Other analytics-based resources and tools are being developed to assist in the hiring process. Matchpoint Careers, for example, provides psychometric assessments of job candidates’ reasoning aptitude, behaviors, emotional intelligence and other factors to identify, at the application stage, those who have the potential to be top performers in a particular job. By comparing the assessment results against a database of profiles and answers from millions of candidates, HR can have greater confidence about the potential of new hires.
Another company, Silicon Valley startup Knack, uses games to help identify recruits with a higher probability of becoming successful employees. Recruiters use the games to look at a variety of capabilities and traits, from cognitive ability to creativity to learning to decision making. One of them, “Wasabi Waiter,” asks the player to assume the role of a waiter at a sushi restaurant. Players take orders and then analyze customers’ facial expressions—such as “happy,” “angry” and “sad”—to decide how to proceed. How applicants play the game indicates how well they read social and emotional signals. Performance is benchmarked against the top performers among a company’s current employees to help identify the most promising recruits.
Beyond these kinds of discrete offerings is a bigger trend, known as Big Data, which is about mobilizing and managing large volumes of data that are internal and external to the enterprise. Big Data analytics enables companies to run analyses of datasets as large as many exabytes and see patterns and causality well beyond what the human brain can process on its own. The HR department can begin with a hypothesis and see if it is supported by the data. But HR can also just say, “Let’s see where the numbers are taking us and what story is being told,” toward the end of extracting hidden, differentiated value. Big Data analytics is key to delivering on the full promise of talent analytics: predict workforce and marketplace developments and take action in advance.
With these tools and technology capabilities, companies are discovering important trends about their workforce. For example, a large technology company performed an extensive analysis on a representative sample of its workforce to study the multiple factors that went into whether an employee stayed or left. The analysis was complex, looking at the interrelationships among approximately 200 different HR and finance factors and more than 100,000 individuals over two years.
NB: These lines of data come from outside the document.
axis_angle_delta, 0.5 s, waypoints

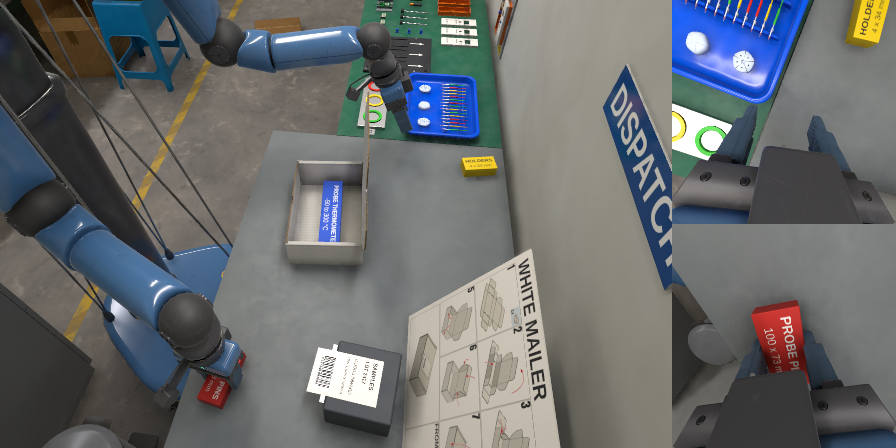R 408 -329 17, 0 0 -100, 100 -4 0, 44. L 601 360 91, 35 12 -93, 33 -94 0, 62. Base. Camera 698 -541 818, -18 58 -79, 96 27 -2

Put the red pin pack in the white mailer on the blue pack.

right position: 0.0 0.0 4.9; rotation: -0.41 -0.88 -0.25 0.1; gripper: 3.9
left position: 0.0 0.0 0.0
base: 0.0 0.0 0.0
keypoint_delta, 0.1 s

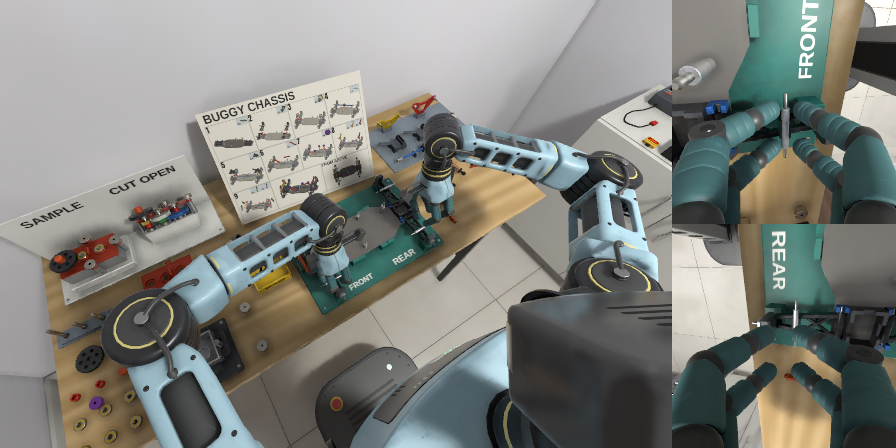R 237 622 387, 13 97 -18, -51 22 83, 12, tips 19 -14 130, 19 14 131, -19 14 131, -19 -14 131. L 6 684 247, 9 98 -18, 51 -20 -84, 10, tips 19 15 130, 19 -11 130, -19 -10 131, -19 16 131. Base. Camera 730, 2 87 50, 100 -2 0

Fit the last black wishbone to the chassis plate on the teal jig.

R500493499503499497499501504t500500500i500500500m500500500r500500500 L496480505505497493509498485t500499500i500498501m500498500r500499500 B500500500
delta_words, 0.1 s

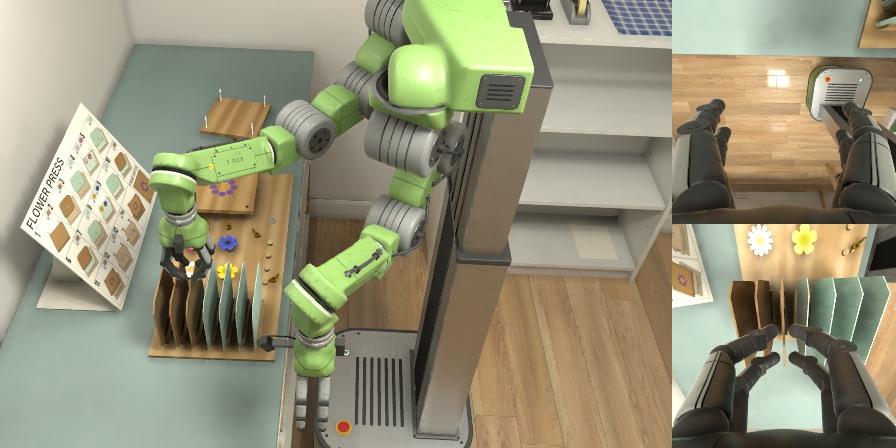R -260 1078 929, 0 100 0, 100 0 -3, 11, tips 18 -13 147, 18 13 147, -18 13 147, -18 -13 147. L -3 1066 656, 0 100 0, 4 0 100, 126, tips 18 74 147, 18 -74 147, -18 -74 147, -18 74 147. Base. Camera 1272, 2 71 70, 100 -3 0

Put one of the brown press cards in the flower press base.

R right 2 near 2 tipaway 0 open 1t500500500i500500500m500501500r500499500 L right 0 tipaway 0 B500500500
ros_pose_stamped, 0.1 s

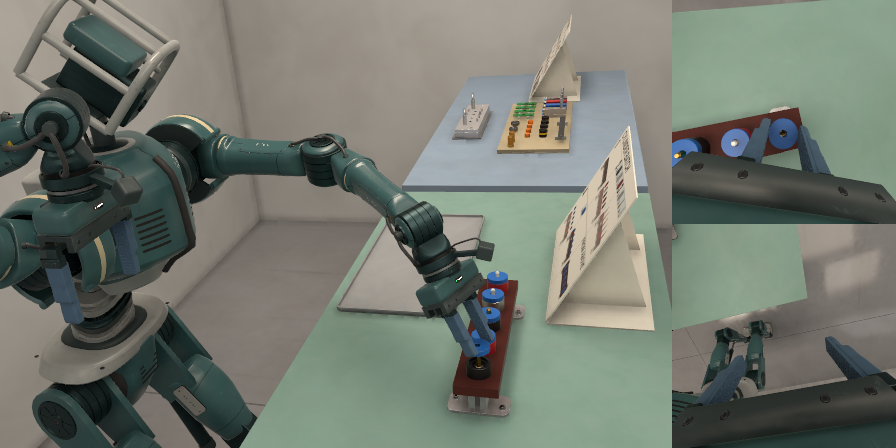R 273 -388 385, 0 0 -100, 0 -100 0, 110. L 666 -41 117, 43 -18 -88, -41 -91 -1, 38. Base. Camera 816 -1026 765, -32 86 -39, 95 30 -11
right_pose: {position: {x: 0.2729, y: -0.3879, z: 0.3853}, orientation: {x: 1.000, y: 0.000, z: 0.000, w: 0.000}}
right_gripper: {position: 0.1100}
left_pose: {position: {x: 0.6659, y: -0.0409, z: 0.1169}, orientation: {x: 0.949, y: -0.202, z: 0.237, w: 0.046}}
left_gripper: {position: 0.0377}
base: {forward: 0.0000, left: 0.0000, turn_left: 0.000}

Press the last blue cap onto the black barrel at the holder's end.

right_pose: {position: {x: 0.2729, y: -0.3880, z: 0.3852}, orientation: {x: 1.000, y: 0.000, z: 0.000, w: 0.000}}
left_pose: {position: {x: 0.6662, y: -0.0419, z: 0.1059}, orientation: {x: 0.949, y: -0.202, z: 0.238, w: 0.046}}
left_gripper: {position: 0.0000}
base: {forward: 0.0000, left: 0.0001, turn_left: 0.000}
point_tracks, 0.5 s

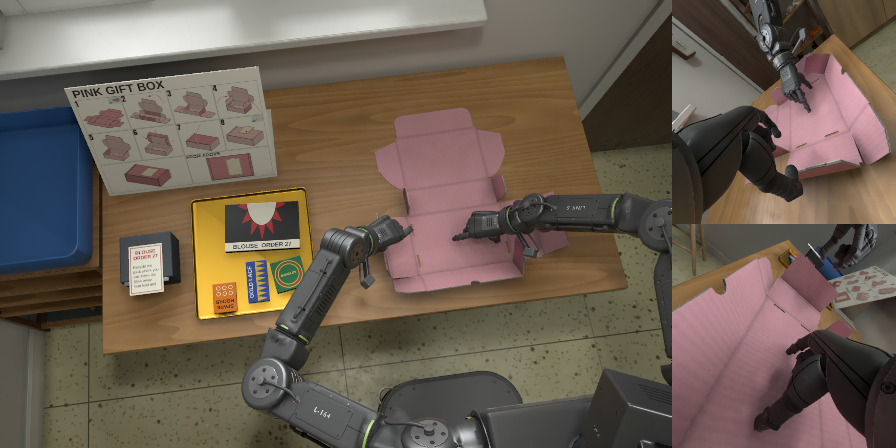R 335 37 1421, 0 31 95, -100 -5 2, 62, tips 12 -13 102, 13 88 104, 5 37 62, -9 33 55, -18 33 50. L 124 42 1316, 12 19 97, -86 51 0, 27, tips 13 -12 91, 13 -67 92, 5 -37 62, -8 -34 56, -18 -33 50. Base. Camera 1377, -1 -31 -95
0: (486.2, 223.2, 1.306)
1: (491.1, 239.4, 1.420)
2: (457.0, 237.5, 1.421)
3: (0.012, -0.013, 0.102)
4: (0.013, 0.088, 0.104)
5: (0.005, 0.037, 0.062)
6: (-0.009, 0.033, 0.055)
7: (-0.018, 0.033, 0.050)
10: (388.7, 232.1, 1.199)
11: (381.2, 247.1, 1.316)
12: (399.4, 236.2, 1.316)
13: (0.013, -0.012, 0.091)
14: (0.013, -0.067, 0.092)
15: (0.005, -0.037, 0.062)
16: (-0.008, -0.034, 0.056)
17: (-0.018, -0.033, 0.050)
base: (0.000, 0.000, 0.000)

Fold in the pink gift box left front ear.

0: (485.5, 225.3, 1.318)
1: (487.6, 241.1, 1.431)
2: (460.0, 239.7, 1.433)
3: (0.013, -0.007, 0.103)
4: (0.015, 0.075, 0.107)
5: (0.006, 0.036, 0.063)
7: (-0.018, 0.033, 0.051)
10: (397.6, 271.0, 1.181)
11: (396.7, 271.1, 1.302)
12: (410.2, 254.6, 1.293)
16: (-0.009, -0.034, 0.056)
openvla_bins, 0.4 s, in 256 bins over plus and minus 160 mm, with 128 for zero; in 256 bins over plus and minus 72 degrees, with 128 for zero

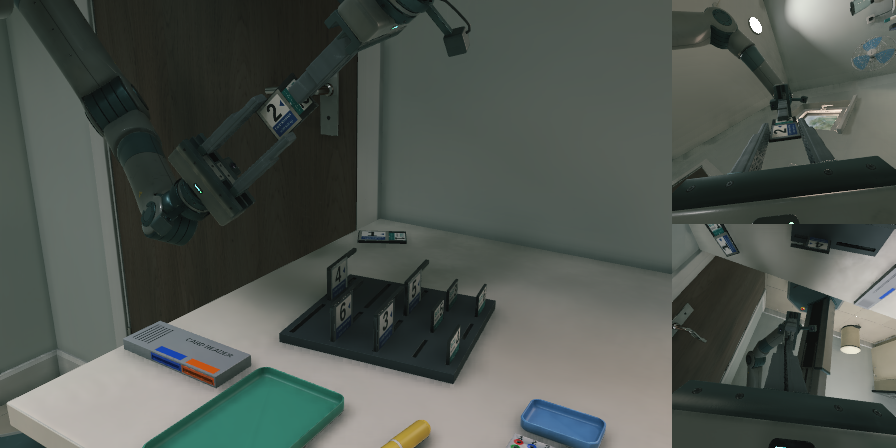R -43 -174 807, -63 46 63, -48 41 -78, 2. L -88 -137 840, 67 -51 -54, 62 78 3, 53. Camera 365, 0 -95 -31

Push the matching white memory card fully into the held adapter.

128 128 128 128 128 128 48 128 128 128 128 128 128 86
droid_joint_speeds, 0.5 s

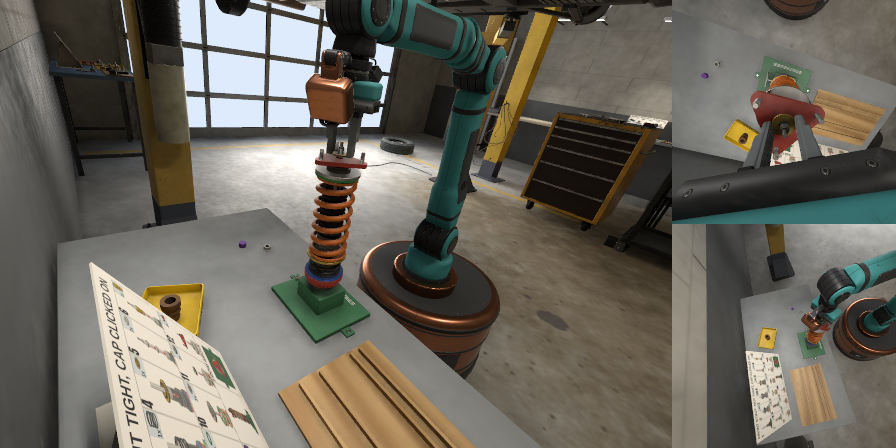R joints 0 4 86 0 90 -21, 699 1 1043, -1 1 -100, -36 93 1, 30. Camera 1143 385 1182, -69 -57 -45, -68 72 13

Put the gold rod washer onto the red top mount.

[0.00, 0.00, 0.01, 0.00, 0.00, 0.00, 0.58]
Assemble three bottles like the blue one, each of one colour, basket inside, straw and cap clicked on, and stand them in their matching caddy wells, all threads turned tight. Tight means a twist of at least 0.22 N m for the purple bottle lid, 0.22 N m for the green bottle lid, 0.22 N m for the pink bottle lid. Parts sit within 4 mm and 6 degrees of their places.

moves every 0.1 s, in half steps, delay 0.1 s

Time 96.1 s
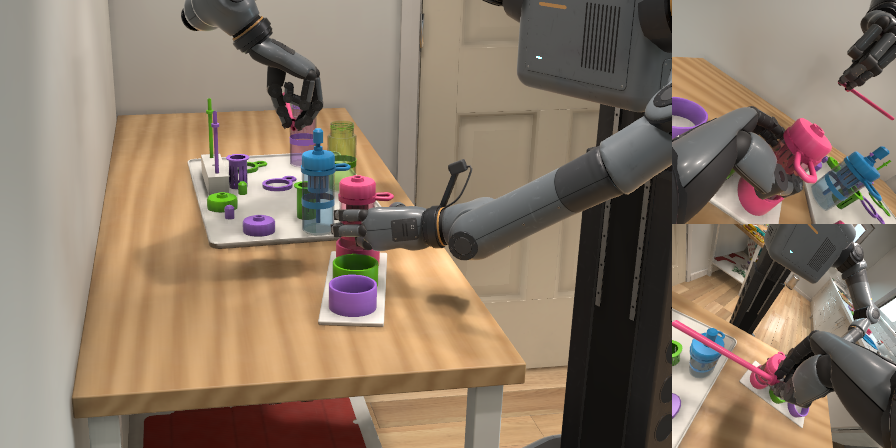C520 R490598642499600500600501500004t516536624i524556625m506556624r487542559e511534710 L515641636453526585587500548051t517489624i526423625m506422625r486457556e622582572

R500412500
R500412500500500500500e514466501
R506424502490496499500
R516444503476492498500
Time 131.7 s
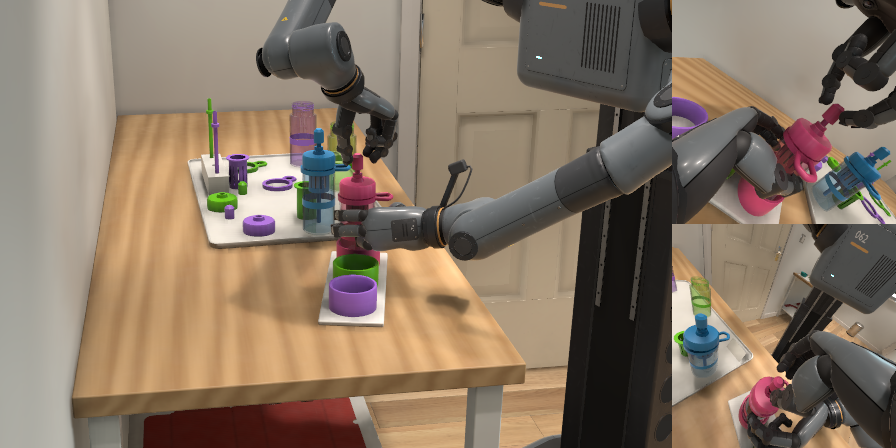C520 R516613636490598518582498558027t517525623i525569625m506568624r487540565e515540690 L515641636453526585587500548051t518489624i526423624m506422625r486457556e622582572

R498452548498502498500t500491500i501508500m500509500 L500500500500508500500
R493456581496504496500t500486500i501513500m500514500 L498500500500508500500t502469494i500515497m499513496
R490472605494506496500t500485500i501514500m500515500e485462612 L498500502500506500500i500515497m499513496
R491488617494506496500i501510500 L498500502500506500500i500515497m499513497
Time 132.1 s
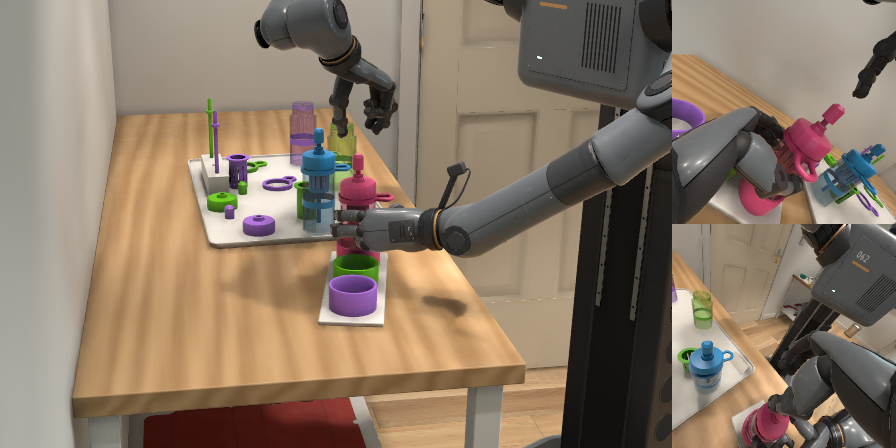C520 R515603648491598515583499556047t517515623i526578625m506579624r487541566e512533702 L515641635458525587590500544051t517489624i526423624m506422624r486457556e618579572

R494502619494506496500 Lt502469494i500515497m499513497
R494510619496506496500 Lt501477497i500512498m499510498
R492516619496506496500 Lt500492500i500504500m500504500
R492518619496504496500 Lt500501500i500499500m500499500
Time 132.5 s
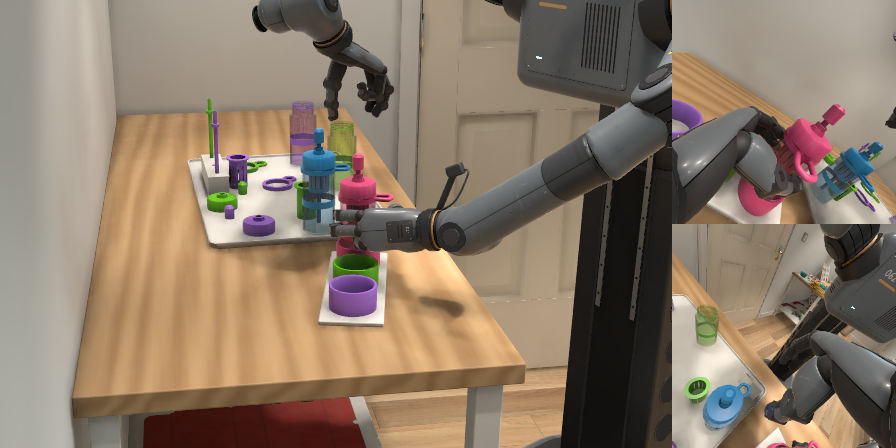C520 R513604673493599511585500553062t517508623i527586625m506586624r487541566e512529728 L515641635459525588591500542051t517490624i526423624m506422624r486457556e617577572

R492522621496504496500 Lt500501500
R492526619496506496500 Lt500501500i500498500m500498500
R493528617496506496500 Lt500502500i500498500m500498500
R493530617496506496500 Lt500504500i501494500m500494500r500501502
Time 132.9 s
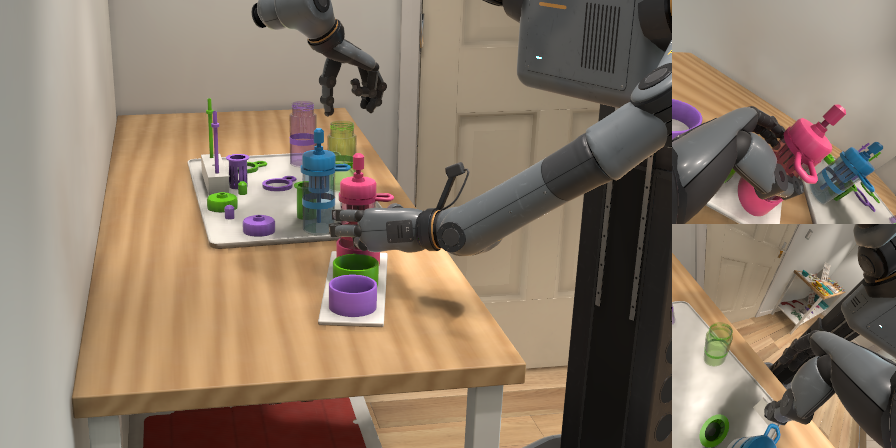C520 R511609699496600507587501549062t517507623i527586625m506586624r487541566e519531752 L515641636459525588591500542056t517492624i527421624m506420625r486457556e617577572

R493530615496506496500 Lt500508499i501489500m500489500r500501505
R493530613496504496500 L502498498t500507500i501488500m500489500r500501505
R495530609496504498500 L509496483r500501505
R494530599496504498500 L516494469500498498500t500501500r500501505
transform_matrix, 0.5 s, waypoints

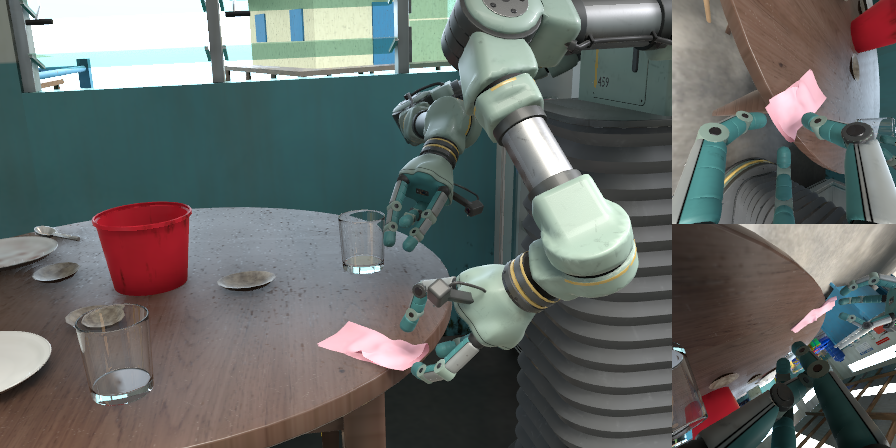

The results, not surprisingly, were also complex. In one part of the company, certain factors (such as opportunities for advancement, training offerings and the quality of supervision) made a difference between an employee staying or leaving. But in another part of the company, different factors were at play. Analytics can help parse these complexities into meaningful information for decision making.
An Asian life insurance company used talent analytics to make better decisions about employee recruiting and retention. The company began working with an HR outsourcing provider, primarily to improve the efficiency of its recruiting and onboarding processes. As the relationship progressed, however, the company asked the provider to help with a more serious business problem: retaining people in one of its most critical workforces—managers at its affiliated agency locations. The company was experiencing 100 percent turnover among these employees, with many leaving after only six months—a situation that was impeding overall corporate growth.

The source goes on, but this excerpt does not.